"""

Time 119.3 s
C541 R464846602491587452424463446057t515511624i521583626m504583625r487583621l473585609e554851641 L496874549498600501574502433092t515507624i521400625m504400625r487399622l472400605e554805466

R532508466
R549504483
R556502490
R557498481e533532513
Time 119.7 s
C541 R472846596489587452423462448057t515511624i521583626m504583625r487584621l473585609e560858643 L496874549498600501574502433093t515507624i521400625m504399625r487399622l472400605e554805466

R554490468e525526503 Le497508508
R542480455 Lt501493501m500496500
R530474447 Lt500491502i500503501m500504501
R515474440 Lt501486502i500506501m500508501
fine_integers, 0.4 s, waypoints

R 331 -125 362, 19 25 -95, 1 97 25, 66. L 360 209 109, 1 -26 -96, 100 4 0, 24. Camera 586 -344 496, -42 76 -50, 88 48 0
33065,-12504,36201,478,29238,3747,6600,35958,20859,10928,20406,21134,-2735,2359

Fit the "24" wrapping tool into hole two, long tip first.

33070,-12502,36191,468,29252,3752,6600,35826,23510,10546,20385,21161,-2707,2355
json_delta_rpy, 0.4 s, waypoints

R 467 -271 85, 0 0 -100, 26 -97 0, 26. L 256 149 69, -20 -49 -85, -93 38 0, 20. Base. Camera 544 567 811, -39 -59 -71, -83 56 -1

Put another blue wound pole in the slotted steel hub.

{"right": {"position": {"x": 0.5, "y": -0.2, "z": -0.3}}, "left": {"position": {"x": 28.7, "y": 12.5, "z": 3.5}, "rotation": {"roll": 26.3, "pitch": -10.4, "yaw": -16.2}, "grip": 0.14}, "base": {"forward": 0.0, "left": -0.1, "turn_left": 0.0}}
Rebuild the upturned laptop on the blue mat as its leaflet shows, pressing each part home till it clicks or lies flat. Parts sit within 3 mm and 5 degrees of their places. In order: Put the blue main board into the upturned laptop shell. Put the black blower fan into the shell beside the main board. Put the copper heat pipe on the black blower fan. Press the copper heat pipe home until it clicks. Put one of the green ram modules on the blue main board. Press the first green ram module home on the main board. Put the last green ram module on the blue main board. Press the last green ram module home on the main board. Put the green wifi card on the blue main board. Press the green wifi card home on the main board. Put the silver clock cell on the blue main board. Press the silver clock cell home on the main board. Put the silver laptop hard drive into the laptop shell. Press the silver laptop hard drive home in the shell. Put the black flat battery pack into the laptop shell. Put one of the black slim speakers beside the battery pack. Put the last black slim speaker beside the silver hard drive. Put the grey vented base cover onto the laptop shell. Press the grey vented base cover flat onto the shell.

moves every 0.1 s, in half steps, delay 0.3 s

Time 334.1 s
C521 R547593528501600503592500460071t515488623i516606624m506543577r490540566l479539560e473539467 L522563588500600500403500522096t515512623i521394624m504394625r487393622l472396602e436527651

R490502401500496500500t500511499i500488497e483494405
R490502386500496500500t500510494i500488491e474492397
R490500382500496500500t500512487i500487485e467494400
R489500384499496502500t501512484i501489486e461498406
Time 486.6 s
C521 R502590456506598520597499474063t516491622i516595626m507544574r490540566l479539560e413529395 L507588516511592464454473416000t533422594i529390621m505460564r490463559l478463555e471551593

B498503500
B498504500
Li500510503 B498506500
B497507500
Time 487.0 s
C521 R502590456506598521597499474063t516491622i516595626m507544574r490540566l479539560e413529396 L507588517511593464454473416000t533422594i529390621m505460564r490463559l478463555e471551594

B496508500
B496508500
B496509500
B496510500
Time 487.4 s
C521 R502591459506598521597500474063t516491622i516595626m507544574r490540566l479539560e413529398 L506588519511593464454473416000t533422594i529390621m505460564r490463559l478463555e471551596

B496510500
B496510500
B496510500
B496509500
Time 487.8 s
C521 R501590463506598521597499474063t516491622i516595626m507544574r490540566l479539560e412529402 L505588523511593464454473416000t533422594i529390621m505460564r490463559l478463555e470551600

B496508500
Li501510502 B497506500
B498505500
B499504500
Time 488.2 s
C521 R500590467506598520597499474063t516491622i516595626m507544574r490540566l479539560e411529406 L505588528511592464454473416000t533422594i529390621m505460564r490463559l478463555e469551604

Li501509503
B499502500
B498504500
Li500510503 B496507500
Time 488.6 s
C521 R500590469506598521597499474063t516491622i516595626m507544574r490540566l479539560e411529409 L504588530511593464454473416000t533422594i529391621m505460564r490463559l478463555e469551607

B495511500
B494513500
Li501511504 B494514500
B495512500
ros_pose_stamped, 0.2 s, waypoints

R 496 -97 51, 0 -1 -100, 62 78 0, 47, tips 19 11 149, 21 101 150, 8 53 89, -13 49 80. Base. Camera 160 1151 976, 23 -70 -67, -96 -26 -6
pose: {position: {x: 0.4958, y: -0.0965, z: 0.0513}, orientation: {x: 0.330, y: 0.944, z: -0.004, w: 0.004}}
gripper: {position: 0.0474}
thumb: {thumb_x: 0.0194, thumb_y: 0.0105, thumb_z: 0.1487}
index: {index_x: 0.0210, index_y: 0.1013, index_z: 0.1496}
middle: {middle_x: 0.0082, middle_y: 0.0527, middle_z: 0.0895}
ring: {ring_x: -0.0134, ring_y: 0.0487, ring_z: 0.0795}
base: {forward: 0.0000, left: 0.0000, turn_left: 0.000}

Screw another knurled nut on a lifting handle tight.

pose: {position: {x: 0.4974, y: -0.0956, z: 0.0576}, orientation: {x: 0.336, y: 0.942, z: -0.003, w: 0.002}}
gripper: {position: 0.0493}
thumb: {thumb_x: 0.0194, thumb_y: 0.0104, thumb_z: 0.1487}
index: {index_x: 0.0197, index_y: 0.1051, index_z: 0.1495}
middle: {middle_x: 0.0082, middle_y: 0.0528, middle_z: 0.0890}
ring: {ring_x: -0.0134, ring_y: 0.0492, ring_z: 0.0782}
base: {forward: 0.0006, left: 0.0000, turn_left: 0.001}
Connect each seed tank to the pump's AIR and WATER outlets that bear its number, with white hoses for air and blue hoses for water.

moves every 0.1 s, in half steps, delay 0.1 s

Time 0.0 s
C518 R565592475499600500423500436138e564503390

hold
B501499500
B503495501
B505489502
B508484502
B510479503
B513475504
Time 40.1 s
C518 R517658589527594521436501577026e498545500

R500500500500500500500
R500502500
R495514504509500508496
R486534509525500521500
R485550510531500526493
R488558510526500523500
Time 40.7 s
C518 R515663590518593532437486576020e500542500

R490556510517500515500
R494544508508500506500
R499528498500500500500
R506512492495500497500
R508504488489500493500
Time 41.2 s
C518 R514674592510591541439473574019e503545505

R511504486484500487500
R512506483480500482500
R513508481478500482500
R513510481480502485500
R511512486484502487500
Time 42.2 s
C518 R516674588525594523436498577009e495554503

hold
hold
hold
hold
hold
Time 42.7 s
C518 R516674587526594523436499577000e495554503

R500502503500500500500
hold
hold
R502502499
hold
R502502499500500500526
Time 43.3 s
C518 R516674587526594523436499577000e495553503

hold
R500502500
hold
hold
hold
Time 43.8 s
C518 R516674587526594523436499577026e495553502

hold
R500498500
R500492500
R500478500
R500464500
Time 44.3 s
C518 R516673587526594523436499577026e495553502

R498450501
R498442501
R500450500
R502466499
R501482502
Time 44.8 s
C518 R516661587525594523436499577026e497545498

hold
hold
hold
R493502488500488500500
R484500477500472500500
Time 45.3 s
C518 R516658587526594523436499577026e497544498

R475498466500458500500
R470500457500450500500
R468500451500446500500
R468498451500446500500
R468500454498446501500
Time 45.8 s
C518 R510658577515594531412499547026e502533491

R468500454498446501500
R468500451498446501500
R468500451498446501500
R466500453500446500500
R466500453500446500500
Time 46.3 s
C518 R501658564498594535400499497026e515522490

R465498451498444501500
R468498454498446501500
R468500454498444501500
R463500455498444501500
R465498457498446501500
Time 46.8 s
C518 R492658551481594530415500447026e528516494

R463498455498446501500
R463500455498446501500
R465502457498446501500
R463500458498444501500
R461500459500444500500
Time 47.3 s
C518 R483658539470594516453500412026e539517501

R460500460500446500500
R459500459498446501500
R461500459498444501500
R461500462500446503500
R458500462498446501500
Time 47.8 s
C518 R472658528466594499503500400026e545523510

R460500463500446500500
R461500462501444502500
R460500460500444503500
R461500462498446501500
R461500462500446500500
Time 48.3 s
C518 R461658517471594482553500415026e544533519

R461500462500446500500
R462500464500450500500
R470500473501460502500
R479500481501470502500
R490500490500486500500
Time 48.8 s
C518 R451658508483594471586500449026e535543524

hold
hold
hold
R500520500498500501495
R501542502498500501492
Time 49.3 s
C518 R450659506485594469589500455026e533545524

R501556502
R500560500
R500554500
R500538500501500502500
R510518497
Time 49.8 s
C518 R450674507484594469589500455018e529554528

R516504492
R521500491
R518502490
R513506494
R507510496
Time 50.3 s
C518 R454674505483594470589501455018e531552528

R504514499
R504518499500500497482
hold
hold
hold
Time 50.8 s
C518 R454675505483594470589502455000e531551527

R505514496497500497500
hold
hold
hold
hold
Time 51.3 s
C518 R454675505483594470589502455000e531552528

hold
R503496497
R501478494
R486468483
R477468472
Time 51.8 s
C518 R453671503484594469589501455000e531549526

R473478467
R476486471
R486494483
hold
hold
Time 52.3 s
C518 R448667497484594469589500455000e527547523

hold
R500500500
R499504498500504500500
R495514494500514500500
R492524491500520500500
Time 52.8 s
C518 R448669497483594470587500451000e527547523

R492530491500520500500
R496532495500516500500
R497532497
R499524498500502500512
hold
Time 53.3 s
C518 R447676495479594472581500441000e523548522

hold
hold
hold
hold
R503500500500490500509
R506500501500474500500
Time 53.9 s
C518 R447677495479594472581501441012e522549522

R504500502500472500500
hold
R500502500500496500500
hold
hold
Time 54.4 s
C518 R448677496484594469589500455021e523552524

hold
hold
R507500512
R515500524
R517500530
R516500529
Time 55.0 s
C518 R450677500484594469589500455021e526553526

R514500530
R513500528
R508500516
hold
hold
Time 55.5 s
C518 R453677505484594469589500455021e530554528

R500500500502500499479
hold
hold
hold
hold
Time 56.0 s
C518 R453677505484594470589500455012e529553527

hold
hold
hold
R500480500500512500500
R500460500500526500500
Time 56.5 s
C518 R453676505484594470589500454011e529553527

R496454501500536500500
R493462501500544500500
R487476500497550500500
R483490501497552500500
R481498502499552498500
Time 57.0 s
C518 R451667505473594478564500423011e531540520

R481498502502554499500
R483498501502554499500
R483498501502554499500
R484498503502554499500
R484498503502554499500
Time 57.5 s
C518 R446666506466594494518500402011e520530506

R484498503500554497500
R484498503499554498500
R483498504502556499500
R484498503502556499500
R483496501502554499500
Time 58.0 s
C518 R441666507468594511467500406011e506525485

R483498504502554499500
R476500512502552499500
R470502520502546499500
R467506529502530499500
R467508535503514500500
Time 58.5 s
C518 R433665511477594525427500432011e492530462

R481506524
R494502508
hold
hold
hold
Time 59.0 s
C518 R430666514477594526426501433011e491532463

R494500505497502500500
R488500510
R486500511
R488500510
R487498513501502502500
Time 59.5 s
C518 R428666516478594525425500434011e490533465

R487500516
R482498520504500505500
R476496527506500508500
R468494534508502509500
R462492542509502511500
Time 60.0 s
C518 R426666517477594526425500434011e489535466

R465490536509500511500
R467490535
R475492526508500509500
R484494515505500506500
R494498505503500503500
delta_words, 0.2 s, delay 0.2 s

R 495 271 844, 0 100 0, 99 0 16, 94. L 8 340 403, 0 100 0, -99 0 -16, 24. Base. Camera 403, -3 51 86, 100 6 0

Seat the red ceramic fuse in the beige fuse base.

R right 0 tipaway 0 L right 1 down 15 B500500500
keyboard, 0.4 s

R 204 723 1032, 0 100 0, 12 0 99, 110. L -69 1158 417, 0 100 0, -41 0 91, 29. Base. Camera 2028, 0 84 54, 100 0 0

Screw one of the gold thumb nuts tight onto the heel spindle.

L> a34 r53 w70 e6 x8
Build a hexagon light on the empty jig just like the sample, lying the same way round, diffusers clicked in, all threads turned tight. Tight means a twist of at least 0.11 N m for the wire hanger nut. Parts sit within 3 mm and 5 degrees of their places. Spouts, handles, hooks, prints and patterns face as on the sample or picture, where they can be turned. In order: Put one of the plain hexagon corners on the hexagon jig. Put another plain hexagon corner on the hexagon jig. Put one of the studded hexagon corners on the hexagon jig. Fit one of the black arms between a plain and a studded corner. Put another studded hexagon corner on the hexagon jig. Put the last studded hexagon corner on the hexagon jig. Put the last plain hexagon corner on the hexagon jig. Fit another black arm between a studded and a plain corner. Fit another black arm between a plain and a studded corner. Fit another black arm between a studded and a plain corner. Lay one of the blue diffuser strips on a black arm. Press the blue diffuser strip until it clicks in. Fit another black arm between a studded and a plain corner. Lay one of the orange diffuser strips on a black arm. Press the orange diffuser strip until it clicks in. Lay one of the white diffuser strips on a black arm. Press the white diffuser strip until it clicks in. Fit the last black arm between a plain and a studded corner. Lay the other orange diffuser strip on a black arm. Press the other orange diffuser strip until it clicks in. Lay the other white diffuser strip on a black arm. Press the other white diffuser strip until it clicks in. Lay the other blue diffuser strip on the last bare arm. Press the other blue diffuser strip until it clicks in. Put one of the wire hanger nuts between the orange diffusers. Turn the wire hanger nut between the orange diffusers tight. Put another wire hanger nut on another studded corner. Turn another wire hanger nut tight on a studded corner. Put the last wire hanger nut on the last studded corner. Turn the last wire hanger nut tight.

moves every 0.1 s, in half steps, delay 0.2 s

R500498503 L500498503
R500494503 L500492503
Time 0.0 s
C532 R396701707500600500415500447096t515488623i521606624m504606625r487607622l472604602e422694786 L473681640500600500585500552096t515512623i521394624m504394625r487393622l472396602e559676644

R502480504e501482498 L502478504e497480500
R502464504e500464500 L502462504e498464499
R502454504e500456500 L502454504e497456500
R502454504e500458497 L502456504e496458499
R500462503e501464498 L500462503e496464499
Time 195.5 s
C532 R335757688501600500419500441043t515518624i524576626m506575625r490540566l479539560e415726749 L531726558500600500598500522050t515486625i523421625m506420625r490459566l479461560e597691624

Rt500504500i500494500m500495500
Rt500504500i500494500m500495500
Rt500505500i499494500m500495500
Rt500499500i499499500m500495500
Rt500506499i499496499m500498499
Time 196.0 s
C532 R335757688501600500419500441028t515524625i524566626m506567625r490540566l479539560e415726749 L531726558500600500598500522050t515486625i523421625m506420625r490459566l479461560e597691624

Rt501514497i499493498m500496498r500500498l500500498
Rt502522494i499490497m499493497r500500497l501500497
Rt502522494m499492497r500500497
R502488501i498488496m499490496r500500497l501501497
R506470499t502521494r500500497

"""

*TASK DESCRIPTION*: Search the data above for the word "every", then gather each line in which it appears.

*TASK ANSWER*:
moves every 0.1 s, in half steps, delay 0.3 s
moves every 0.1 s, in half steps, delay 0.1 s
moves every 0.1 s, in half steps, delay 0.2 s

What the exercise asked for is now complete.